United pulled out of the transfer just hours before yesterday's Champions' League deadline for new arrivals. The deal went wrong when United discovered that Naybet needed to apply for a work permit. They had been assured he had a French passport and could play immediately.

United made hurried checks to find out how the situation would affect Naybet's eligibility to play in European competition and were told by the Football Association that he could not be registered properly without a work permit, a situation which would have forced him to miss United's first six group matches in the Champions' League. So, as Naybet and his agents sat in the Old Trafford boardroom discussing personal terms at around 4pm yesterday, United's chief executive, Martin Edwards, finally decided that the deal could not go ahead. The United manager, Sir Alex Ferguson, was in Switzerland and was said to be furious at developments.

Both chief executive and manager were unwilling to sign Naybet at such a price and on a pounds 5m-plus four-year contract when he would be unable to appear in the first half of the club's European campaign.

The work permit would have been granted eventually but Uefa, football's European governing body, insists that players are properly registered and that could not be done last night.

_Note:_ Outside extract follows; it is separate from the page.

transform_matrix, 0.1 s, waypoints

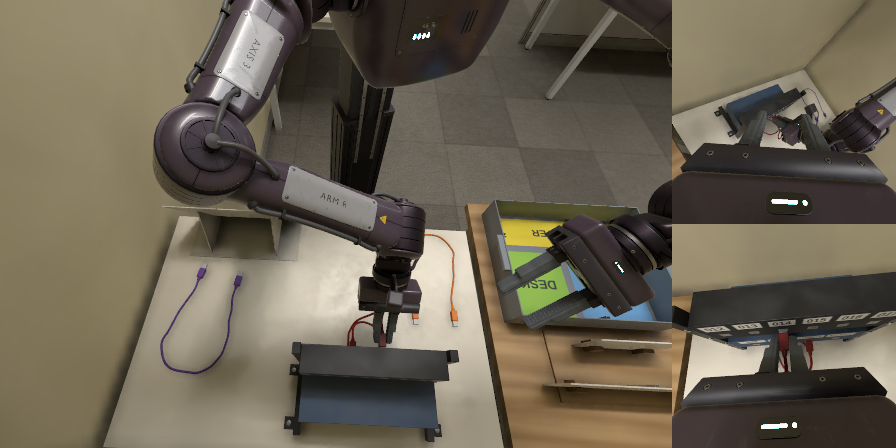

United had no inkling of the problem until Monday night, when Naybet was stopped at Manchester airport without a valid visa to enter the country. Ferguson proved that he has great influence by persuading the authorities to let Naybet come in and begin negotiations.

United did complete one deal yesterday, signing the 29-year-old goalkeeper Massimo Taibi from the Italian side Venezia in a deal reported to be worth pounds 4.5m.